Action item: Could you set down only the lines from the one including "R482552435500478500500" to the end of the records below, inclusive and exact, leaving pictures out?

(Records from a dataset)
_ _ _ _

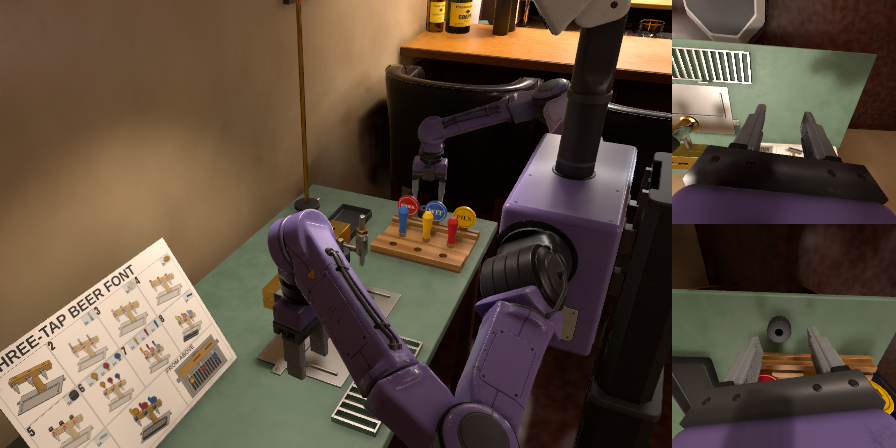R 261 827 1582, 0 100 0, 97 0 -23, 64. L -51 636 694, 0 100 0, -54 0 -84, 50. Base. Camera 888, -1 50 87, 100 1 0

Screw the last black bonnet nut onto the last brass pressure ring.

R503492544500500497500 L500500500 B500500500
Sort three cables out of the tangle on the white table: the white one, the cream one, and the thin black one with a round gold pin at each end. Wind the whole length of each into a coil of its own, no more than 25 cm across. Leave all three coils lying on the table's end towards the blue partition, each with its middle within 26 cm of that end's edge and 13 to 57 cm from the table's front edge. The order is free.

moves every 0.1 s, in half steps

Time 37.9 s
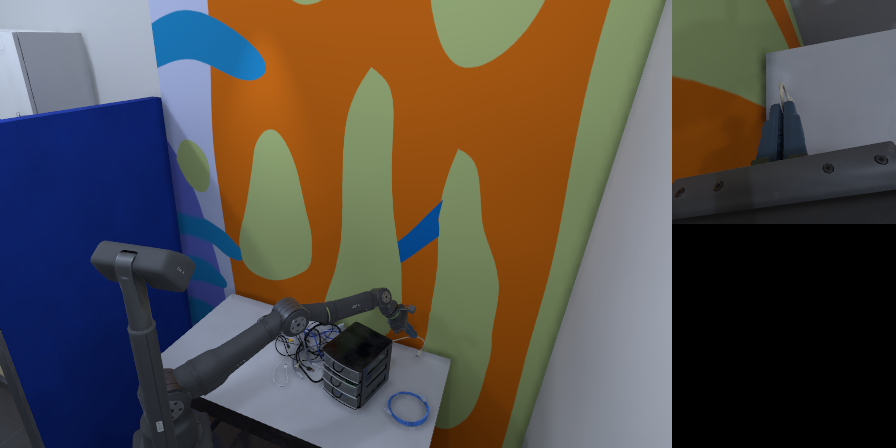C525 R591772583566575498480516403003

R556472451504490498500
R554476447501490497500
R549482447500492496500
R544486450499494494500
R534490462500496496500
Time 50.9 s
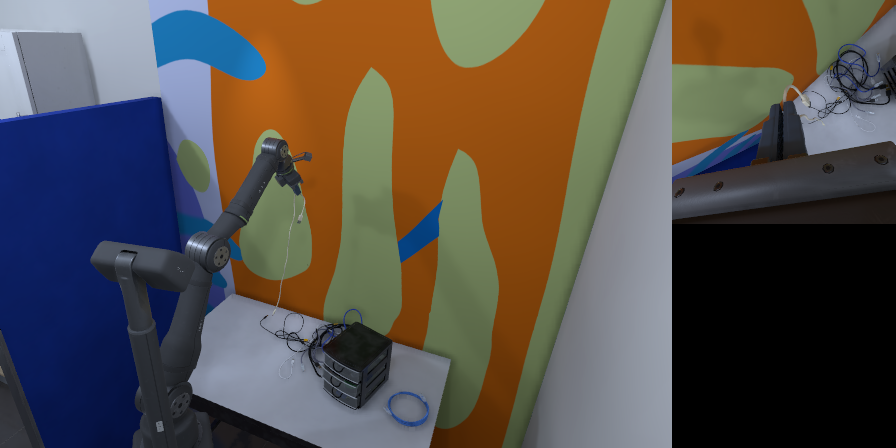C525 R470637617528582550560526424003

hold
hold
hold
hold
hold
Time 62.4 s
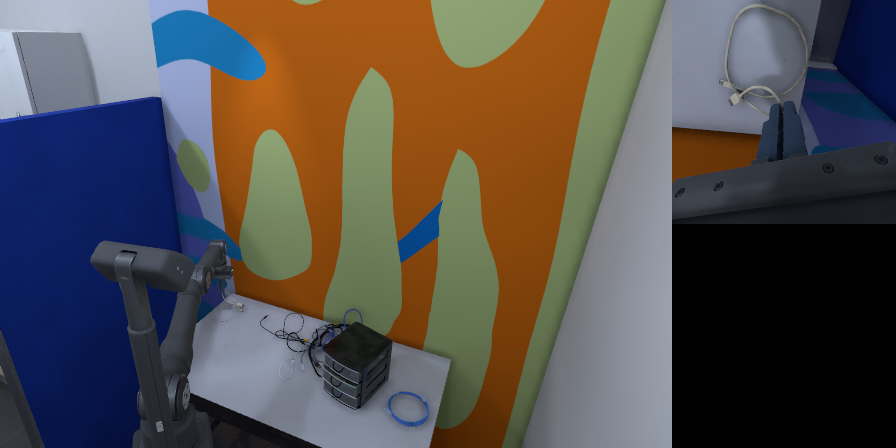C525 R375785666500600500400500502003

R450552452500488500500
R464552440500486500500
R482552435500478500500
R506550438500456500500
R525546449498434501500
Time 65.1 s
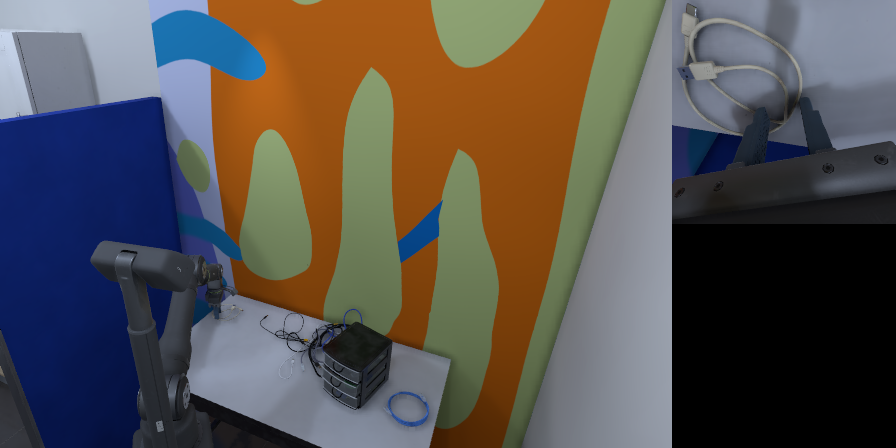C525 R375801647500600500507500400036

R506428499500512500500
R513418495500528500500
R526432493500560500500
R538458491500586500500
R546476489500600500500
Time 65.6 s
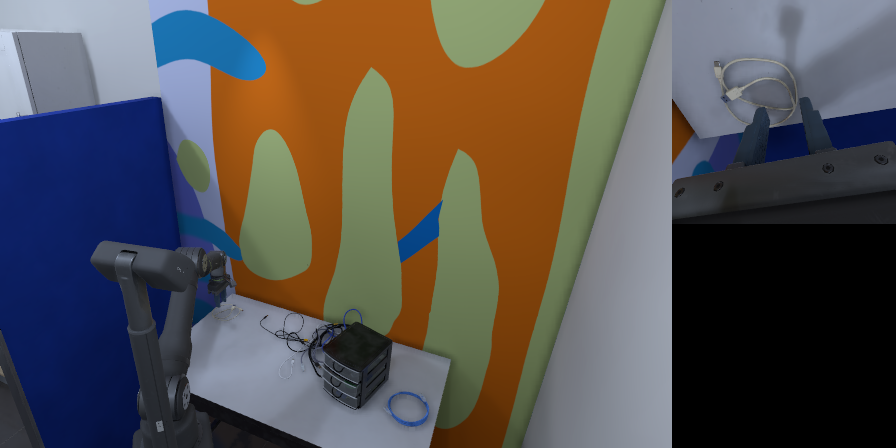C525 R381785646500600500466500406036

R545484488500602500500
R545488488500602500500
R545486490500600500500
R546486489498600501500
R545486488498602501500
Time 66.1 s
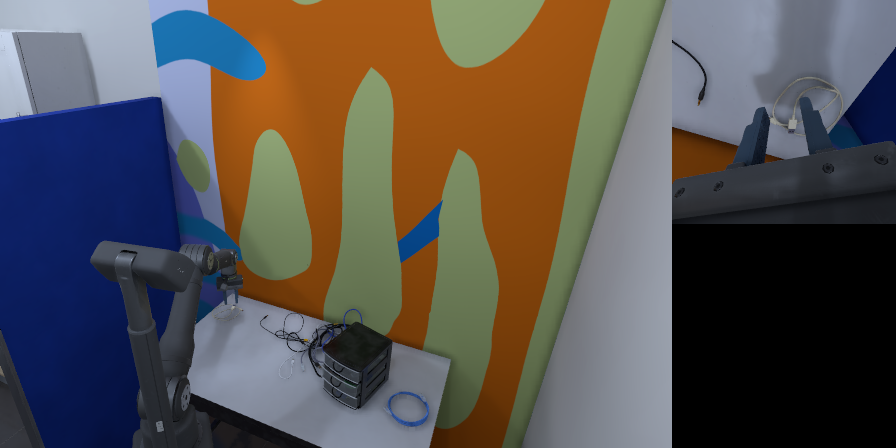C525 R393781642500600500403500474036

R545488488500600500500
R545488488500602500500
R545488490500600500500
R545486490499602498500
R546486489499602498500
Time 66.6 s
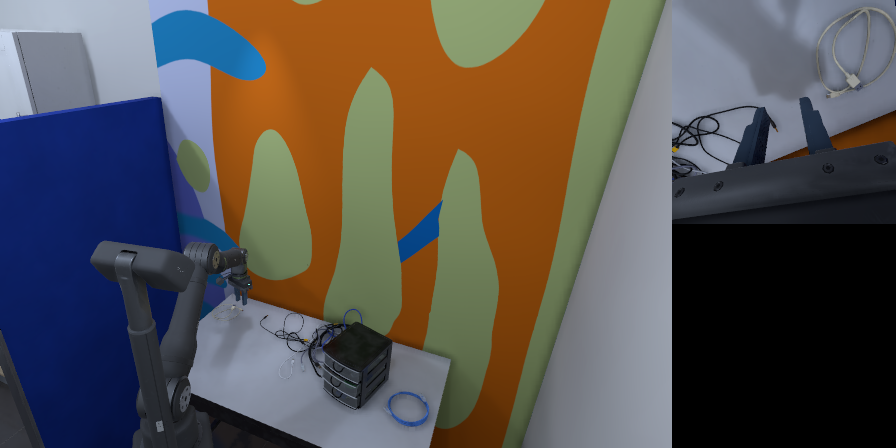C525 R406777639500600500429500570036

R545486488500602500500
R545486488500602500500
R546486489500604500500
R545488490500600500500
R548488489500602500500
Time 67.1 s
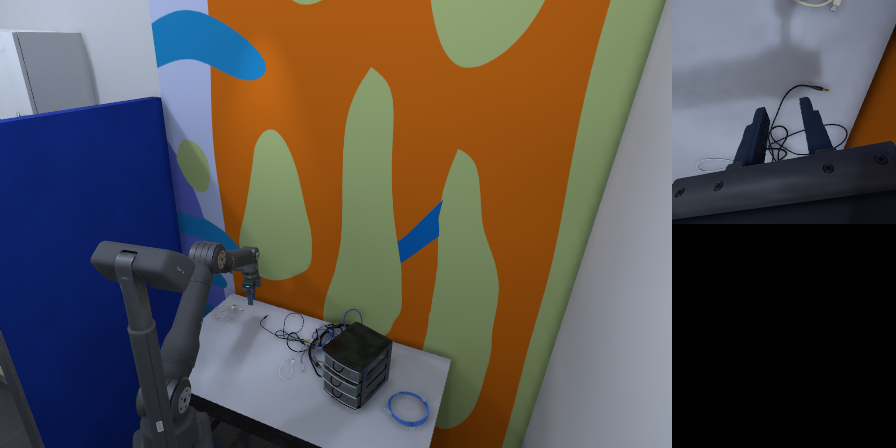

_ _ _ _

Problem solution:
R482552435500478500500
R506550438500456500500
R525546449498434501500
Time 65.1 s
C525 R375801647500600500507500400036

R506428499500512500500
R513418495500528500500
R526432493500560500500
R538458491500586500500
R546476489500600500500
Time 65.6 s
C525 R381785646500600500466500406036

R545484488500602500500
R545488488500602500500
R545486490500600500500
R546486489498600501500
R545486488498602501500
Time 66.1 s
C525 R393781642500600500403500474036

R545488488500600500500
R545488488500602500500
R545488490500600500500
R545486490499602498500
R546486489499602498500
Time 66.6 s
C525 R406777639500600500429500570036

R545486488500602500500
R545486488500602500500
R546486489500604500500
R545488490500600500500
R548488489500602500500
Time 67.1 s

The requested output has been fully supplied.